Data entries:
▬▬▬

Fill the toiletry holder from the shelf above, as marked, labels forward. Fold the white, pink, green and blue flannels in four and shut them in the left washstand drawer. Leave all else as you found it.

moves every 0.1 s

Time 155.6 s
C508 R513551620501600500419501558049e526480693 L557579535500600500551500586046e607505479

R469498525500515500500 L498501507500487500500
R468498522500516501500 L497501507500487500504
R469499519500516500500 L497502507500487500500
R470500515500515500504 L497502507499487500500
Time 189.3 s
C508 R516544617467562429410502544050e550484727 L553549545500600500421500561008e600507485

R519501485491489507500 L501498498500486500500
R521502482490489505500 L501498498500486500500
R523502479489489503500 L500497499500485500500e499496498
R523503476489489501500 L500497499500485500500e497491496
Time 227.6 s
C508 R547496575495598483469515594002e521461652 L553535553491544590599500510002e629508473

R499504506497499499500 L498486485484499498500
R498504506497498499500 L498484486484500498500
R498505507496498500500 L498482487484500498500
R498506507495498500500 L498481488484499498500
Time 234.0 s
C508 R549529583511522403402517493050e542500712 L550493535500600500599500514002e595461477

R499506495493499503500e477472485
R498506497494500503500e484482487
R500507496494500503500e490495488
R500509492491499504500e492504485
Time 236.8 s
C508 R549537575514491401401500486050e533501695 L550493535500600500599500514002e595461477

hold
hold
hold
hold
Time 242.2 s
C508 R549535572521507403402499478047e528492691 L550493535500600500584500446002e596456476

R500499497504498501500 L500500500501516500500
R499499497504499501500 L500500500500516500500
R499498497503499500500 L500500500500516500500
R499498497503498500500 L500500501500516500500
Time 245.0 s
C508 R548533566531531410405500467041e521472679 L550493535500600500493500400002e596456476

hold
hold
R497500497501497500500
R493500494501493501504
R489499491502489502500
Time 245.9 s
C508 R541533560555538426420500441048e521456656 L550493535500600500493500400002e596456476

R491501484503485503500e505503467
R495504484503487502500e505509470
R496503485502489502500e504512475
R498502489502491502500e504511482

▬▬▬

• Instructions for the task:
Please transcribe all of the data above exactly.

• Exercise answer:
Fill the toiletry holder from the shelf above, as marked, labels forward. Fold the white, pink, green and blue flannels in four and shut them in the left washstand drawer. Leave all else as you found it.

moves every 0.1 s

Time 155.6 s
C508 R513551620501600500419501558049e526480693 L557579535500600500551500586046e607505479

R469498525500515500500 L498501507500487500500
R468498522500516501500 L497501507500487500504
R469499519500516500500 L497502507500487500500
R470500515500515500504 L497502507499487500500
Time 189.3 s
C508 R516544617467562429410502544050e550484727 L553549545500600500421500561008e600507485

R519501485491489507500 L501498498500486500500
R521502482490489505500 L501498498500486500500
R523502479489489503500 L500497499500485500500e499496498
R523503476489489501500 L500497499500485500500e497491496
Time 227.6 s
C508 R547496575495598483469515594002e521461652 L553535553491544590599500510002e629508473

R499504506497499499500 L498486485484499498500
R498504506497498499500 L498484486484500498500
R498505507496498500500 L498482487484500498500
R498506507495498500500 L498481488484499498500
Time 234.0 s
C508 R549529583511522403402517493050e542500712 L550493535500600500599500514002e595461477

R499506495493499503500e477472485
R498506497494500503500e484482487
R500507496494500503500e490495488
R500509492491499504500e492504485
Time 236.8 s
C508 R549537575514491401401500486050e533501695 L550493535500600500599500514002e595461477

hold
hold
hold
hold
Time 242.2 s
C508 R549535572521507403402499478047e528492691 L550493535500600500584500446002e596456476

R500499497504498501500 L500500500501516500500
R499499497504499501500 L500500500500516500500
R499498497503499500500 L500500500500516500500
R499498497503498500500 L500500501500516500500
Time 245.0 s
C508 R548533566531531410405500467041e521472679 L550493535500600500493500400002e596456476

hold
hold
R497500497501497500500
R493500494501493501504
R489499491502489502500
Time 245.9 s
C508 R541533560555538426420500441048e521456656 L550493535500600500493500400002e596456476

R491501484503485503500e505503467
R495504484503487502500e505509470
R496503485502489502500e504512475
R498502489502491502500e504511482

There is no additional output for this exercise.